Las armadas de Corea del Sur y Japón reanudaron el pasado 8 de junio los ejercicios conjuntos de búsqueda y rescate marítimo en el Mar del Este (Mar de Japón), según confirmaron fuentes militares de ambos países. Se trata de la primera maniobra combinada en años, después de un prolongado período de tensiones bilaterales por disputas históricas y territoriales.

Un gesto hacia la cooperación regional

El ejercicio supone un avance significativo en la relación entre Seúl y Tokio, que en el pasado reciente han chocado por interpretaciones divergentes sobre la historia colonial japonesa y por la soberanía de las islas Dokdo (denominadas Takeshima por Japón). La reanudación responde al interés compartido de fortalecer la cooperación en seguridad ante las amenazas regionales, particularmente los programas de misiles y nucleares de Corea del Norte.

Fuentes de la Armada surcoreana señalaron que las maniobras se centraron en procedimientos de búsqueda y rescate, un área de bajo perfil político pero clave para la interoperabilidad entre las dos marinas. El Ministerio de Defensa japonés confirmó la participación del destructor JS Sazanami en el ejercicio.

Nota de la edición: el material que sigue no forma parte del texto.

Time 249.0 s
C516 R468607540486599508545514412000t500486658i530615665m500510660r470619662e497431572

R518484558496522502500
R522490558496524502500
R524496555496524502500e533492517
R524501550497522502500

El contexto de seguridad en el noreste asiático

La cooperación naval entre Seúl y Tokio se había visto prácticamente congelada desde 2019, cuando Corea del Sur dio por terminado un acuerdo de intercambio de inteligencia militar con Japón. La reanudación de los ejercicios se enmarca en un proceso de acercamiento promovido por Estados Unidos, que busca cohesionar a sus dos aliados clave en la región frente al creciente desafío norcoreano y la expansión militar china.

Analistas citados por la agencia Yonhap consideran que el restablecimiento de los ejercicios conjuntos podría abrir la puerta a una cooperación más amplia, aunque advierten de que persisten las diferencias políticas internas en ambos países que podrían frenar avances adicionales.